Le compositeur luxembourgeois Francesco Tristano revient au Verbier Festival pour la deuxième fois, offrant une performance remarquable à un public connaisseur, mais clairsemé.
Il y a d’abord l’écrin, cette salle de cinéma indépendant au style rococo, construite en 1956 par l’architecte Alexandre Bujard puis reprise par ses enfants. Tristano en a véritablement exploité la « forme obscure », projetant des jets continus de fumée agrémentée d’un système de lumière jouant du clair-obscur et de l’aveuglement. Présence/absence, musique d’aujourd’hui et d’hier, Jean-Sébastien Bach, Ryuichi Sakamoto, Derrick May et, bien évidemment, Francesco Tristano. Un piano, non pas préparé, mais catapulté ailleurs sur le chemin obscur des salles obscures. Un chemin ou plutôt des passages, la « compénétration des espaces » chère à Walter Benjamin où le pianiste exerce son art des enchainements.
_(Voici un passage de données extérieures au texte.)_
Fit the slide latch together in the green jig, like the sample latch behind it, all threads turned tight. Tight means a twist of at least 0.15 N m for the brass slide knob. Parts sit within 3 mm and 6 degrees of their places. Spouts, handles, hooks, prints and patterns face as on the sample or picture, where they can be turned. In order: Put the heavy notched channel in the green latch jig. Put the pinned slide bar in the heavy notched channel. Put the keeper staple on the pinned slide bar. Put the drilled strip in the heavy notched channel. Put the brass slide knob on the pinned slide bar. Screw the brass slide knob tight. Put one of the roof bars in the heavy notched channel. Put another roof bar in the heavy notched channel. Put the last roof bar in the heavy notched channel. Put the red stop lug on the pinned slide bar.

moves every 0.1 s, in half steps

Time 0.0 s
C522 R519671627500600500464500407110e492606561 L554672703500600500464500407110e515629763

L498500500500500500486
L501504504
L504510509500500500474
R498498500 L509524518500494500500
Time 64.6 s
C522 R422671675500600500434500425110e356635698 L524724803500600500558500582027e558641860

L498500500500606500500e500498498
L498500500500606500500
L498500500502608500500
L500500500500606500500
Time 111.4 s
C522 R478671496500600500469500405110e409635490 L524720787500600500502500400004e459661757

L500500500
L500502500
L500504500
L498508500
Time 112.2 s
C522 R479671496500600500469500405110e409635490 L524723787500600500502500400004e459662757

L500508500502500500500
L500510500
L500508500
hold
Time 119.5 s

Suite et Partita s’emboitant dans la musique de Tristano pour donner vie à « ce groove à l’état pur » qu’il retrouve dans la musique de Johann Sebastian. Piano-bar et jazz electro donnant à la spiritualité de Bach des airs de bastringue. Affirmation éloquente de la nature même d’un musicien, à la fois compositeur et interprète, faisant sien l’ancien pour en faire du neuf dans un mouvement éclairant de circularité didactique. Ici, toujours, si loin si proche …
On ne dira pas que Tristano « convoque les fantômes » non, mais plutôt qu’il en révèle la subtile présence, enchâssant, parcourant, en allant de l’avant. Voyage sans retour, mélodieux et mélancolique, du XVIe au XXIe siècle. Il y a cet écrin et puis il y a ce corps, posé dans les vapeurs de la nuit cinématographique. Spectre humide et lointain, passant sans cesse du piano à queue au clavier Yamaha. Gestes mécaniques d’une horlogerie du grand siècle (des Lumières) qui façonnent le temps des hommes. Rigueur et sévérité alternant avec quelques atermoiements électroniques (jubilatoire « electronic mirror »). Un show calibré, sans rappel, un message qui tient tout entier dans sa programmation ; programme de concert et programmation électronique ; la musique devenant ce flux qui se nourrit d’elle-même, sans autre projet que d’être là, de persister là où elle donne substance au temps présent.
Une musique des temps présents, c’est littéralement ce que l’on entend ici, alors que la nuit dehors progresse et que Verbier s’endort. Tristano s’est glissé dans les jambes de Bach avec sa « Pastorale » qui relie la Suite française et la Partita n°2 en do mineur. Toujours ce grand art des enchainements. On sait que le compositeur a fait de l’œuvre pour clavier du compositeur allemand « un projet de vie ». Et cette vie, en effet, bruissent de mille fantaisies vaporeuses, à peine perceptibles dans ces mouvements d’épaules, ce corps qui se redressent comme pour lâcher du lest, sacrifier un peu de son introversion initiale pour stimuler ce flux qui crépite au plus profond. Il faudrait bientôt finir, et le « Merry Chrismas Mr Lawrence » offre une porte de sortie idéale. La pièce de Sakamoto, mondialement connue pour avoir illustrée le film du même nom (Nagisa Ōshima, 1983) est ici propulsée hors de sa forme classique pour planer doucement en cette terre tristanienne faite de suavité et de petits roulements rythmiques. Joyau ordinaire et chatoyant, délivré en forme de cadeau d’un prince de la nuit.
Francesco Tristano, « Bach&Beyond » UNLTD Verbier Festival.